Rethinking education
The recent Herald article “Getting Kids Back in the Classroom” highlights a mystery: why youth left school during the pandemic and haven’t returned in pre-pandemic numbers. One overlooked factor is the escalating youth mental health crisis. Schools, far from being a remedy, often exacerbate this decline.
The pandemic was a blip in a broader trend of worsening mental well-being, driven partly by an education system that prioritizes metrics over students.
Dr. Peter Gray has noted how state and federal testing mandates have intensified, turning classrooms into pressure cookers. Today’s schoolchildren are caught in a global rivalry over test scores, with policies shaped by comparisons to nations like South Korea and Japan. This focus on rankings fuels stress while offering little clear benefit to students’ well-being or learning. Rather than fostering growth, schools have become battlegrounds for national metrics, leaving students disengaged and anxious.
The exodus from classrooms isn’t just a pandemic hangover — it’s a rejection of a system failing our youth. Addressing this means rethinking education, not just coaxing kids back into a broken mold. Mental health, not test scores, should guide the way forward.
— Thomas Lee, Monterey
Where blame lies
You don’t fire the waiter because you don’t like what’s on the menu.
Here at Uncle Sam’s Cafe we’re being served the same old Republican Red Meat and Democratic Mashed Potatoes under ever more complicated, inequitable and expensive sauces. But the problem isn’t the wait staff. It’s in the kitchen and with the maitreT’.
For example: there’s lots of EPA red tape when building a power plant, but firing the guy holding the air quality meter isn’t the answer. Congress needs to create straightforward laws, based on consensus, that protect everyone. Then they must demand that the Executive carry them out. The hardest work is by Congress, then the Executive, so delivery of laws by federal employees can be smooth.
Congressional Cooks must get together and make equitable, lasting decisions. And the maitreT’ needs to stop undermining the process. If a maitre d’ flails, randomly yelling ”you’re fired!” at everyone in sight, the food doesn’t suddenly taste better. Because that’s not where the problem is.
Cooks, maitreT’ and wait staff together can deliver nutritious fare for everyone at Uncle Sam’s Cafe. If that’s not happening someone should get fired, but it’s not the waiters or busboys.
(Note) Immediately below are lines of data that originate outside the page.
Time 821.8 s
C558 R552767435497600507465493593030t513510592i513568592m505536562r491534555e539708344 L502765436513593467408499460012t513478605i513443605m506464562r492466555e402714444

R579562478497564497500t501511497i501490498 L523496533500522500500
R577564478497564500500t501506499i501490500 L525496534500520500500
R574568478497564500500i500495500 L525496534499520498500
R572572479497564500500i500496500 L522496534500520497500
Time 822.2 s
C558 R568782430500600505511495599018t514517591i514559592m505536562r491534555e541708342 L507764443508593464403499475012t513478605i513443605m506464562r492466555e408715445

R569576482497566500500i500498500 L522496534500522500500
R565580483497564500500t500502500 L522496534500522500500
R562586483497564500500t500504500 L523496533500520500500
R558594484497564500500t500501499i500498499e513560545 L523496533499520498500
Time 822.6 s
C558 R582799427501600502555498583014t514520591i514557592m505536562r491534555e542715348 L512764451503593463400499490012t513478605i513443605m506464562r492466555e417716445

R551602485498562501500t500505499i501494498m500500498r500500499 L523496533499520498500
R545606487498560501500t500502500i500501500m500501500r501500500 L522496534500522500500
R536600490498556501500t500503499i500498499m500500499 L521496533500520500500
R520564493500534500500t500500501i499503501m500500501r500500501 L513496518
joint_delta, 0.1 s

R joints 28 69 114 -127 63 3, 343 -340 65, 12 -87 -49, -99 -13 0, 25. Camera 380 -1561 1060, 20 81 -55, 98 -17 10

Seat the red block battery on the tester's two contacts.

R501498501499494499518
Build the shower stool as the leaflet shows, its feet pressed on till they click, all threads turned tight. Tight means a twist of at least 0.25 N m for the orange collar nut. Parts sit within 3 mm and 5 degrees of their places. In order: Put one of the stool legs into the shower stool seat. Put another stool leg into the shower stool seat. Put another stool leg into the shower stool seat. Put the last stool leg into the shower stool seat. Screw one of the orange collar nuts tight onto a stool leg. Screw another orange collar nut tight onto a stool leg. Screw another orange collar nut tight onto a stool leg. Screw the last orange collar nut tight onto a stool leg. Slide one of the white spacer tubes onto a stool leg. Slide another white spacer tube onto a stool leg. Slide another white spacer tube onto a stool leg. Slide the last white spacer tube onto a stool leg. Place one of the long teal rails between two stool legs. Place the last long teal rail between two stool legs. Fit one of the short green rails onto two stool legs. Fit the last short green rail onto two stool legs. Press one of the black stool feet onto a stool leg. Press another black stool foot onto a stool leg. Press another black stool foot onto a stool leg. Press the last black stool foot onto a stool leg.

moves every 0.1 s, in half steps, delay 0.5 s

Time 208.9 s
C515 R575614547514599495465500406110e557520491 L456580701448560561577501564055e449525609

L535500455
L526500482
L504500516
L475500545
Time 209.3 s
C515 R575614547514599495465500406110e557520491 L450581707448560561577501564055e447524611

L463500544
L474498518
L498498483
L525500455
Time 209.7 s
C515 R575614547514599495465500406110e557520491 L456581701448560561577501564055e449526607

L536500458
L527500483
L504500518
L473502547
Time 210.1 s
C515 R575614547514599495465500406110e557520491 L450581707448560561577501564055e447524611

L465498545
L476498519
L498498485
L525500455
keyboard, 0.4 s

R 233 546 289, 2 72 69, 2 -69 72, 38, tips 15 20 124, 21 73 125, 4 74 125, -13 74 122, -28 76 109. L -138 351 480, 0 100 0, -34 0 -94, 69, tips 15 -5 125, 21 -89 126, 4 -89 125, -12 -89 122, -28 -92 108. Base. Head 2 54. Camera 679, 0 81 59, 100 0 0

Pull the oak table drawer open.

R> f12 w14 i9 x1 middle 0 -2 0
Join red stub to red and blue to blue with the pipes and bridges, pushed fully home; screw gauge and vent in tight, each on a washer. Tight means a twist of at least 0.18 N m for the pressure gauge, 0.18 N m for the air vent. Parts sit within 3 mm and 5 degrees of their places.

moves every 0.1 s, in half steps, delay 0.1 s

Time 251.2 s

— Helen Shamble, East Garrison
Transgender wellness
I see that Assemblywoman Dawn Addis (District 30, D-Morro Bay) has introduced a bill that would strengthen “the Transgender Wellness and Equity Fund.” Interesting idea, but there is no such thing as a true transgender. Why throw away time and money over a non-existent problem? Sure, like a Frankenstein creature, anyone can rip out or sew things to their bodies, but that’s just superficial. To be a true transgender one must replace all or most of male chromosomes (XY) with female chromosomes (XX) or vice versa, in all 36 to 37 trillion human cells. Of course, such an operation would kill the human. Sure, such an unnatural body could be made in a laboratory, but the procedure would not provide “wellness,” It would instead kill the patient.
It is hard to understand why this anti-science transgender movement has caused such a stir. It is more like a cheap science fiction film made to frighten children and give a shocking thrill to gullible audiences.
— Lawrence Samuels, Carmel
14th Amendment
Recent letters to the Herald concerning the 14th Amendment have had a common but critical misunderstanding of the Amendment. Reading contemporaneous writings of the drafters of the 14th Amendment and the Supreme Court decisions upholding it for over 150 years, it is abundantly clear that the clause “subject to the jurisdiction thereof” was inserted solely to make unambiguous that children of people such as diplomats who enjoyed diplomatic immunity were not given the right of citizenship. As to the fallacious assertion that undocumented persons are not subject to the jurisdiction of the United States, I suspect that the thousands of undocumented people who have been convicted of crimes in our courts would love for this to be true. Being in the United States without documentation is almost always a civil offense, not a criminal one. An undocumented person is not a criminal until they break a criminal law, which the vast majority never do. Lastly, anyone professing a Christian faith should always push back against the term illegal alien. Christ certainly would never have considered any person illegal.